Now if only their CPUs were good...
 


To be fair, they sell their CPU's to other distributors, so I think you're seeing the results of fewer sales, rather then lowered prices [which the distributors have to eat]. Can't imagine AMD is making too much money per unit on BD though...
 


Lower sales due to overpricing on new products. Which proves the point my sarcastic comment was trying to make.
 


But as a result, they can make fewer units overall and sell each at a higher margin. Might make financial sense to do that, depending on how price sensitive sales are...just saying.
 


But clearly it didn't work since they've recently slashed prices on all of their products and lowered revenue expectations
 
^^ Because prices were too high to start, so retailers weren't selling their stock, and thus not ordering new parts. So AMD has to sell parts at a loss [or less profit] in order to move their inventory.

While a FX-4100 $110 may be good for consumers, its bad for AMD.
 


Yes, but the real problem here isn't pricing, it is management and engineering. Maybe if AMD stopped firing all of its top engineers they could design a quad core part that performs better than $110
 


I don't want to pull the "ethics" card here, but that phrase is interesting to say the least.

Intel is currently calling the shots in pricing, thanks to the overall control they have in the CPU manufacturing process as a whole. Now, the question is the profit margin they have for a USD$110 CPU compared to AMD. Is that a secret of some sort o I can actually know that?

Cheers!
 


I would guess that Intel doesn't sell much of anything at lower margins than AMD at the same price point.
 
How about we all just agree that Intel has an essential monopoly over the CPU market, and that's not going to change, and I don't think they are going to exactly outdo themselves on any more CPUs.
 


But in order to keep their engineers, AMD would likely need to suffer larger monetary losses in the short term, due to higher payroll.

...Notice how we now just got into the relm of Supply-Side vs.
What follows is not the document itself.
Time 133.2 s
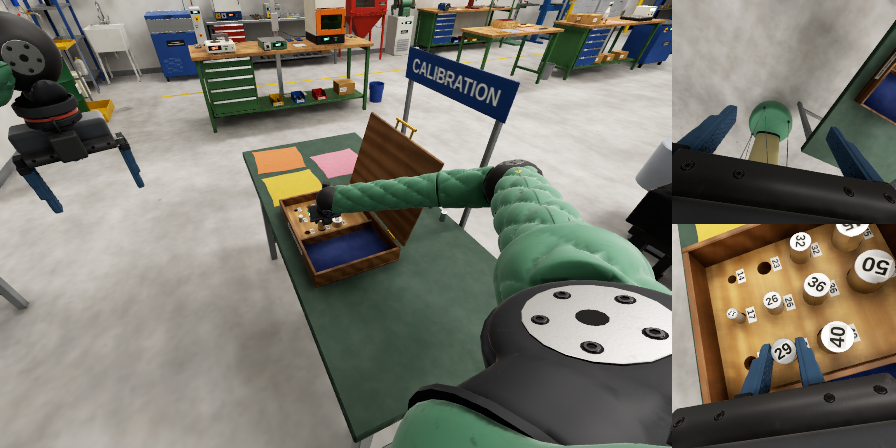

Keynesian economics?
 


There isn't a definitive answer for individual products. Their operating margin is around 80%.
 
Sorry if this has been answered already, but... Where are the i3 IB's at? thought they were supposed to be out in June? Wanna do another build with one soon.. Thanks! 😀
 
but no PCI-E 3.0! how will i ever run a GTX 670 quad SLI?!?!?!

poor little i3s . .no K series, no HD 4000 but for one SKU and no PCI 3.0.
 
I was speaking in that particular article.....
derp.
oh i beg your pardon . . .
(jeez, sounding like an amd fanboy when you call them out on bulldozer not being all that . . "but in multi threaded applications . .") :kaola:
 


Thanks!
 


What?! Really? Poop.... :pfff:

Oh Intel... *sigh*
 


Why not? Are the i3's not able to handle PCIe 3.0? Genuinely curious... :)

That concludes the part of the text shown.